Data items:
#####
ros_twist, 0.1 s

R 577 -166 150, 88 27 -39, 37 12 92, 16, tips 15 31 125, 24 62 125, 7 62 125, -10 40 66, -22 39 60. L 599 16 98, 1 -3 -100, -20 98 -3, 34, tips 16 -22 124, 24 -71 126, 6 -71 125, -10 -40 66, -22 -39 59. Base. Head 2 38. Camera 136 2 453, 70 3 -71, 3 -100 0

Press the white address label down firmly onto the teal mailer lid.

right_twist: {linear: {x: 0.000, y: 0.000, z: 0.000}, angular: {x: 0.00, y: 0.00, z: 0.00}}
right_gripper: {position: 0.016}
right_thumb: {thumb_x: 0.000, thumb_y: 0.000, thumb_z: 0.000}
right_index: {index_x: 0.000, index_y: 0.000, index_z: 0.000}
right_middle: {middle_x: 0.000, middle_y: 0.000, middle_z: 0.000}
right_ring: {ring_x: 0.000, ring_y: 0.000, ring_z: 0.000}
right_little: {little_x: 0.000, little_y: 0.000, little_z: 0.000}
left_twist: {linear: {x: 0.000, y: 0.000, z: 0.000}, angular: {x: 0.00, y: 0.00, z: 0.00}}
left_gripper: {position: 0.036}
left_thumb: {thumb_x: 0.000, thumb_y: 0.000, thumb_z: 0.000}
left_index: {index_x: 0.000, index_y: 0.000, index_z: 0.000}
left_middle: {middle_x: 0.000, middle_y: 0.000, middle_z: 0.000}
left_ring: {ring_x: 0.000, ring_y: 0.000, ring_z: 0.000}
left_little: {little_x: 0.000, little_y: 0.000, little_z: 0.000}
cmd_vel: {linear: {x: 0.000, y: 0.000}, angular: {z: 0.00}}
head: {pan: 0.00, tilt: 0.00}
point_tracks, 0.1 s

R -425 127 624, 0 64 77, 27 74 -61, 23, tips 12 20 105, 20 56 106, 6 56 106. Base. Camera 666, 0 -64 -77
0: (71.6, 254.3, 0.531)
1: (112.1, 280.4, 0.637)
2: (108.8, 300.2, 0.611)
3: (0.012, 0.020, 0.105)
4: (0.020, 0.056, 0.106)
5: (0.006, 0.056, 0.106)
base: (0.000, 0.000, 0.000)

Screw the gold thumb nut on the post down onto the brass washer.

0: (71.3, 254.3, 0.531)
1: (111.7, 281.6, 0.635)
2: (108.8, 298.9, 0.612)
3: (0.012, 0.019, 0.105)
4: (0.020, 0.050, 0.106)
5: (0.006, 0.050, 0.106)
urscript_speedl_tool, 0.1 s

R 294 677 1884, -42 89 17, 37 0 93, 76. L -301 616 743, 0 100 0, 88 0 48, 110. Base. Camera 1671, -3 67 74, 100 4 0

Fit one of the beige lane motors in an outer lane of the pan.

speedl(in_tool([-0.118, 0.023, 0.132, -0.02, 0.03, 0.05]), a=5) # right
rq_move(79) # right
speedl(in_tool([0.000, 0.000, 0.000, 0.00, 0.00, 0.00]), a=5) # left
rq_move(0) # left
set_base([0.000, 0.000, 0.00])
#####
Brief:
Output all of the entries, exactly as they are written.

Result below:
ros_twist, 0.1 s

R 577 -166 150, 88 27 -39, 37 12 92, 16, tips 15 31 125, 24 62 125, 7 62 125, -10 40 66, -22 39 60. L 599 16 98, 1 -3 -100, -20 98 -3, 34, tips 16 -22 124, 24 -71 126, 6 -71 125, -10 -40 66, -22 -39 59. Base. Head 2 38. Camera 136 2 453, 70 3 -71, 3 -100 0

Press the white address label down firmly onto the teal mailer lid.

right_twist: {linear: {x: 0.000, y: 0.000, z: 0.000}, angular: {x: 0.00, y: 0.00, z: 0.00}}
right_gripper: {position: 0.016}
right_thumb: {thumb_x: 0.000, thumb_y: 0.000, thumb_z: 0.000}
right_index: {index_x: 0.000, index_y: 0.000, index_z: 0.000}
right_middle: {middle_x: 0.000, middle_y: 0.000, middle_z: 0.000}
right_ring: {ring_x: 0.000, ring_y: 0.000, ring_z: 0.000}
right_little: {little_x: 0.000, little_y: 0.000, little_z: 0.000}
left_twist: {linear: {x: 0.000, y: 0.000, z: 0.000}, angular: {x: 0.00, y: 0.00, z: 0.00}}
left_gripper: {position: 0.036}
left_thumb: {thumb_x: 0.000, thumb_y: 0.000, thumb_z: 0.000}
left_index: {index_x: 0.000, index_y: 0.000, index_z: 0.000}
left_middle: {middle_x: 0.000, middle_y: 0.000, middle_z: 0.000}
left_ring: {ring_x: 0.000, ring_y: 0.000, ring_z: 0.000}
left_little: {little_x: 0.000, little_y: 0.000, little_z: 0.000}
cmd_vel: {linear: {x: 0.000, y: 0.000}, angular: {z: 0.00}}
head: {pan: 0.00, tilt: 0.00}
point_tracks, 0.1 s

R -425 127 624, 0 64 77, 27 74 -61, 23, tips 12 20 105, 20 56 106, 6 56 106. Base. Camera 666, 0 -64 -77
0: (71.6, 254.3, 0.531)
1: (112.1, 280.4, 0.637)
2: (108.8, 300.2, 0.611)
3: (0.012, 0.020, 0.105)
4: (0.020, 0.056, 0.106)
5: (0.006, 0.056, 0.106)
base: (0.000, 0.000, 0.000)

Screw the gold thumb nut on the post down onto the brass washer.

0: (71.3, 254.3, 0.531)
1: (111.7, 281.6, 0.635)
2: (108.8, 298.9, 0.612)
3: (0.012, 0.019, 0.105)
4: (0.020, 0.050, 0.106)
5: (0.006, 0.050, 0.106)
urscript_speedl_tool, 0.1 s

R 294 677 1884, -42 89 17, 37 0 93, 76. L -301 616 743, 0 100 0, 88 0 48, 110. Base. Camera 1671, -3 67 74, 100 4 0

Fit one of the beige lane motors in an outer lane of the pan.

speedl(in_tool([-0.118, 0.023, 0.132, -0.02, 0.03, 0.05]), a=5) # right
rq_move(79) # right
speedl(in_tool([0.000, 0.000, 0.000, 0.00, 0.00, 0.00]), a=5) # left
rq_move(0) # left
set_base([0.000, 0.000, 0.00])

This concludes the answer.